Il secondo romanzo, invece, fu pubblicato nel 1996. Si tratta di “Infinite Jest“, considerato un capolavoro. Fu il libro che lo consacrò alla critica internazionale e lo fece conoscere in mezzo mondo. Nel 2006 la rivista Time lo incluse nella lista dei cento migliori romanzi di lingua inglese dal 1923 al 2006. Il romanzo  descrive la complessità della società contemporanea. Nonostante il linguaggio ostico e il ricorso continuo ai flussi di coscienza, il romanzo affronta molti temi cruciali. Tra i tanti l’uso delle droghe, il ruolo sempre più importante del mondo dello spettacolo, dei media e dell’intrattenimento, l’esasperata competizione sociale raccontata attraverso il tennis, sport che David Foster Wallace ha affrontato anche a livelli agonistici da ragazzo.

Definito dal New York Times un “Émile Zola post-millennio”e “la mente migliore della sua generazione”, la critica lo ha spesso paragonato ad autori celebrati come Thomas Pynchon, Don DeLillo, Vladimir Nabokov e Jorge Luis Borges.

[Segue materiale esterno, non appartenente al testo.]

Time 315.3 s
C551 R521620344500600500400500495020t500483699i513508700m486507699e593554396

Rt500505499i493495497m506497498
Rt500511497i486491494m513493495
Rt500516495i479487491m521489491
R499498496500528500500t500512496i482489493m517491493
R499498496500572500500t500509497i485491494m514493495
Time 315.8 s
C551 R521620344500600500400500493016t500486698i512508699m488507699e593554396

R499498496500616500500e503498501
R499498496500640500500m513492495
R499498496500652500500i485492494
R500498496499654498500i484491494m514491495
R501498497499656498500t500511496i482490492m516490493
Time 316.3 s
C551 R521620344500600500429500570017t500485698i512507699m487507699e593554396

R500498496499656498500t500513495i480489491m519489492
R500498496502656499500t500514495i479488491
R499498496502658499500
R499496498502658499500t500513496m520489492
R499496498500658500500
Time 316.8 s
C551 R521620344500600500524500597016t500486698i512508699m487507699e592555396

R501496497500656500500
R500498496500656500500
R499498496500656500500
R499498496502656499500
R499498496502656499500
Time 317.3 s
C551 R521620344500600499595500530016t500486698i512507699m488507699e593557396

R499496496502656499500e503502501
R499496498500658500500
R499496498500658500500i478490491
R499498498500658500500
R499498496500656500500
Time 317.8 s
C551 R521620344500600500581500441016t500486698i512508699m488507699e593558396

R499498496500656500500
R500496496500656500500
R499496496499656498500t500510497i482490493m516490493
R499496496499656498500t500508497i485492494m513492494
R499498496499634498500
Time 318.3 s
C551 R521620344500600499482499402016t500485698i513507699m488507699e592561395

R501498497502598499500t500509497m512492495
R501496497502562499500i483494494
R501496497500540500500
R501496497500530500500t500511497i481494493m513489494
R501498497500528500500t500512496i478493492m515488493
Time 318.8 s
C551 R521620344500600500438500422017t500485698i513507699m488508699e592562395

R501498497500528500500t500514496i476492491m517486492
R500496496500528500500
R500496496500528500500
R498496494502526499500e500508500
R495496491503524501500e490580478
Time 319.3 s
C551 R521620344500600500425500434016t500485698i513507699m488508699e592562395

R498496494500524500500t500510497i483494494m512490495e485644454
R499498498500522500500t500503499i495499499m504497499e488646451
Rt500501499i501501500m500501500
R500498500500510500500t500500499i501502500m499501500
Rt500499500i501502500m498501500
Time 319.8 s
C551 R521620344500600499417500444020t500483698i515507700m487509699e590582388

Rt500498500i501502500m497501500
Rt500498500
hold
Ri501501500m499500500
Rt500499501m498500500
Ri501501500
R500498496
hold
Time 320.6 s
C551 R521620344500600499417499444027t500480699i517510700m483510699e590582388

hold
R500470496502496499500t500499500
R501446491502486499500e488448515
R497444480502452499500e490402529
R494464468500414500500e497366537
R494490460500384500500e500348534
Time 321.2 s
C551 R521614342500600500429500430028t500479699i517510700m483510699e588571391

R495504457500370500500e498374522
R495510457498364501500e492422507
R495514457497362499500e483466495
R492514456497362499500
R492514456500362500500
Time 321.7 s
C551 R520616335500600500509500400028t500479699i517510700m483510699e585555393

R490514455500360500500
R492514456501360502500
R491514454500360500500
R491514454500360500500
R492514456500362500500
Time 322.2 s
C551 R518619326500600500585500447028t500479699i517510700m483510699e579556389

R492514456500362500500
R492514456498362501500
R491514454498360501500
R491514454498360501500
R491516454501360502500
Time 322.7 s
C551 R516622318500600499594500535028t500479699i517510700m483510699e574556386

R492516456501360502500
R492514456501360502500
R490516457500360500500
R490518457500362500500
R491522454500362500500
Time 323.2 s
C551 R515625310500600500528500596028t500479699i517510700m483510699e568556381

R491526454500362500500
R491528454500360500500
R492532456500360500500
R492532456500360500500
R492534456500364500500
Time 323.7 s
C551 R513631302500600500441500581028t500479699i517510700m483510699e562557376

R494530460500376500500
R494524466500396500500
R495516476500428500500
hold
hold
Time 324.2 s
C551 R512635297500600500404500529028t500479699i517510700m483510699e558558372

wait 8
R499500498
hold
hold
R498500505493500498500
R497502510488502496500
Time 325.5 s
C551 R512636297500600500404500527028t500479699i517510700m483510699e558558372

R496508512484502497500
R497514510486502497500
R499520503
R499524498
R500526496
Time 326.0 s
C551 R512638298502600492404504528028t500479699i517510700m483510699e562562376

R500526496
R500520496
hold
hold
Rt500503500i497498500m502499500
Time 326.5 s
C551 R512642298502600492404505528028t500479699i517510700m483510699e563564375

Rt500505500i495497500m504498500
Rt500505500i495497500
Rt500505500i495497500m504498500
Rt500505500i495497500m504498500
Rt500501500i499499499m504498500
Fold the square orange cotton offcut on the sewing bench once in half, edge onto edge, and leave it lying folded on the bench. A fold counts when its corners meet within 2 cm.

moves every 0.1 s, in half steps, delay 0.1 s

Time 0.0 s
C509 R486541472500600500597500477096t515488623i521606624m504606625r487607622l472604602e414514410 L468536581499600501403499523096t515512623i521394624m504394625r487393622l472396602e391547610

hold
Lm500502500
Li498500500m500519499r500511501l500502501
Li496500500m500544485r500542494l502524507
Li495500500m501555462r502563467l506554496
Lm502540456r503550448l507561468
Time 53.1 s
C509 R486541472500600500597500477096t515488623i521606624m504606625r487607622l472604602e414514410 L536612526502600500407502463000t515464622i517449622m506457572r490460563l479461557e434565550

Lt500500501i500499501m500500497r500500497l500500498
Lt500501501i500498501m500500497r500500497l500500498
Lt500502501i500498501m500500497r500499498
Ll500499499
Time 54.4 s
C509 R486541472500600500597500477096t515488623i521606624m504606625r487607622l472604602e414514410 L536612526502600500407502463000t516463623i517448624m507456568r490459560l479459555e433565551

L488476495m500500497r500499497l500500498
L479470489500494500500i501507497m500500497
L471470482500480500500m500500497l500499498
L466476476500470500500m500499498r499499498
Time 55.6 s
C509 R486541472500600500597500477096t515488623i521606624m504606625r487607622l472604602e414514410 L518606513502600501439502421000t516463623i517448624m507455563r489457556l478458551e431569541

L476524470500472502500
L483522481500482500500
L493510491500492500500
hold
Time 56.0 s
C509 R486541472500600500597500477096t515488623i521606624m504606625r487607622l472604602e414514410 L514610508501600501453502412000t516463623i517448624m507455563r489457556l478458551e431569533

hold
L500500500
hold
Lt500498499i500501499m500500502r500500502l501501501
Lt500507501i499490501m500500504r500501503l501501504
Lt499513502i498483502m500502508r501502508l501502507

Frasi di David Foster Wallace

  • A me sembra che quasi tutte le cose interessanti e vere nella mia vita e in quella dei miei amici implichino doppi vincoli o trappole in cui ti vengono offerte due alternative che si escludono a vicenda e tutt’e due implicano sacrifici che sembrano inaccettabili.
  • American Psycho si può considerare una sorta di compendio performativo sui problemi sociali di fine anni Ottanta, ma non è nulla di più.
  • C’è la gioia di imparare e la gioia di conoscere gli altri, e c’è tutta la roba religiosa e tutto il resto. Ma tutto il resto ormai rema contro quello che nella mia generazione e nella tua secondo me è molto diverso, che so, da quello dei nostri nonni: un’immensa, divorante, lancinante fame di piacere, e un vero senso di privazione quando non lo provi. Io non credo che lo farei, però credo che mi organizzerei in modo da avere intorno un sacco di amici che mi impediscano di farlo.
  • Infinite Jest è stato immaginato come un libro triste. Non so come sia per voi e i vostri amici, ma so che la maggior parte degli amici miei è molto infelice.
  • Secondo me in chiunque faccia satira, e probabilmente io ne ho fatta parecchia… c’è l’idea implicita, tacita che satireggiando qualcosa si crei forza motrice per il cambiamento. Cosa che di fatto non succede. Ma se non altro usi la satira come indicazione: metto questa cosa in ridicolo per dimostrare che è grottesca e inaccettabile, motivando così le persone a cambiare le cose. Ma quando satira e ironia non rispondono a quell’intervento, diventano un semplice strumento discorsivo fine a se stesso. Allora sì che le acqua si confondono.
  • Venire a uno show televisivo stimola la ghiandola del “come sembrerò” come nessuna altra esperienza.